A Epic tem uma queixa clara contra a Apple: ela está bloqueada para fora da base de usuários de iPhone e iPad de mais de um bilhão da empresa. Mas a lei antitruste dos EUA se concentra em saber se uma empresa prejudicou consumidores suprimindo a competição. Portanto, nas próximas três semanas, a Apple e a Epic apresentarão histórias altamente conflitantes sobre como uma App Store fechada afeta os usuários. Ao contrário de muitos argumentos de teste de tecnologia, que se concentram em hipóteses e metáforas abstratas, essas são narrativas vívidas sobre alguns dos produtos mais centrais de nossas vidas – e atuam em um dos debates mais importantes da política dos Estados Unidos.

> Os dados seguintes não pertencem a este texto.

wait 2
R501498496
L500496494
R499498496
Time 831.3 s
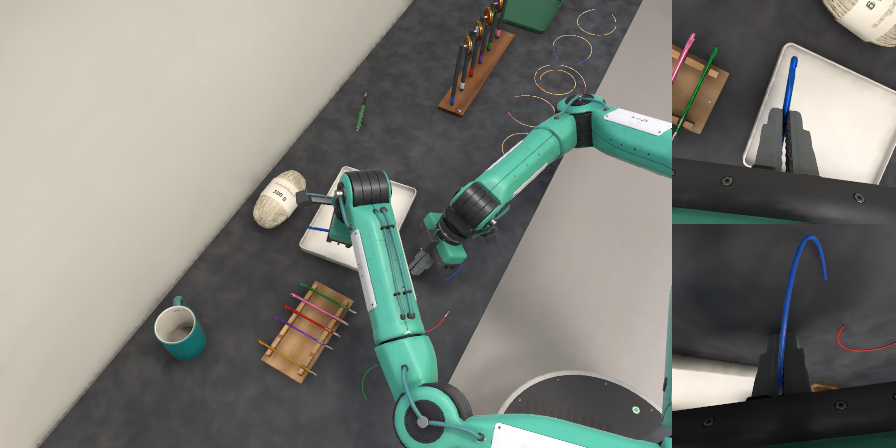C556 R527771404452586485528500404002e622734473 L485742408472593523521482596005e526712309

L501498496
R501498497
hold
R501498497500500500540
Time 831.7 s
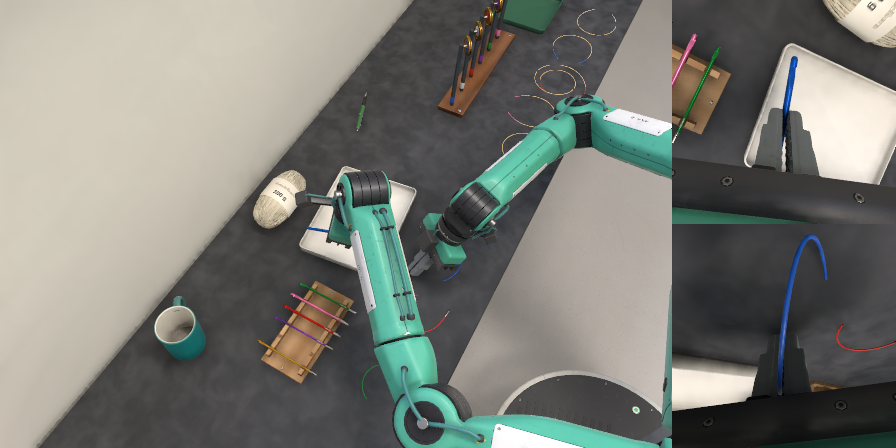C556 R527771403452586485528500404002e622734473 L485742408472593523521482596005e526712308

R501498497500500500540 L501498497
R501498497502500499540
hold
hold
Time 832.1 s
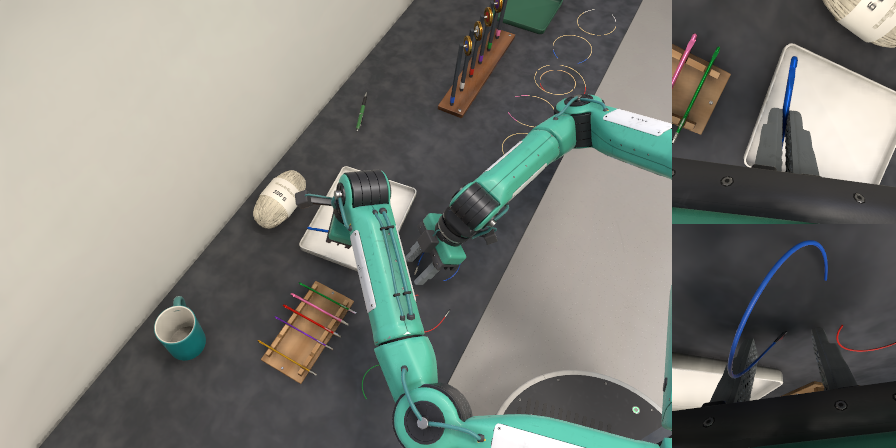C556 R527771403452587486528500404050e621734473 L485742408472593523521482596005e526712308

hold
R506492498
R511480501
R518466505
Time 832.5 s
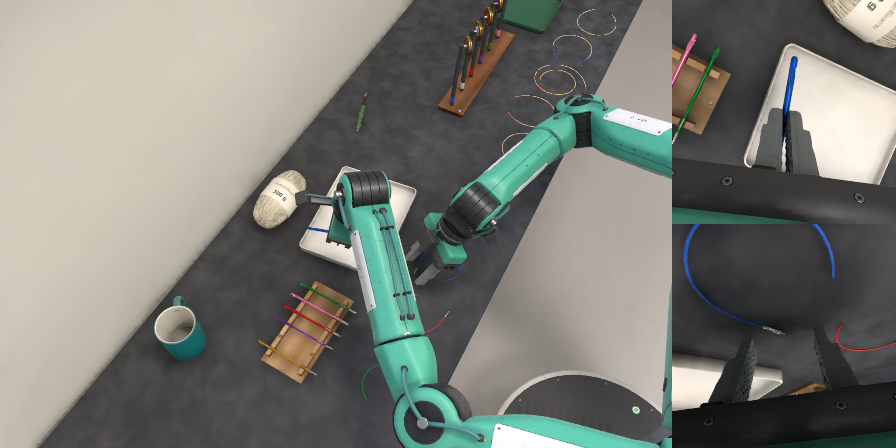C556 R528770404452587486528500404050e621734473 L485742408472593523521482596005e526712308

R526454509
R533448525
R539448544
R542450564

Na narrativa de Epic, a Apple é uma empresa “excepcionalmente poderosa” que exerce “controle único” sobre os dispositivos iOS. A Apple encaminha todos os downloads e compras pela App Store para ganho financeiro, exercendo pouca supervisão sobre a qualidade real dos aplicativos – contradizendo um compromisso público com a privacidade e segurança. Ele alavanca seu poder em um mercado (o ecossistema geral do iOS) para dominar outro (distribuição de aplicativos e pagamentos). Isso criou menos competição para fornecer serviços melhores a taxas mais baratas, de modo que os usuários ficam presos a pagar mais e perdem serviços novos e inovadores.

Da outra metade do tribunal, a Apple afirma que a Epic está ameaçando o que os usuários amam no iOS. A criação de um único portal de aplicativos bem examinado produz uma “experiência segura e conveniente” em um dispositivo que armazena resmas de informações altamente pessoais, distinguindo o iPhone das plataformas concorrentes. Os recursos que limitam a distribuição de aplicativos são “decisões conscientes e razoáveis”, diz a Apple – e não tentativas de acabar com a concorrência. Longe de ter os melhores interesses dos consumidores em mente, a Epic simplesmente forçaria a Apple a gastar dinheiro abrindo novas brechas de privacidade e segurança.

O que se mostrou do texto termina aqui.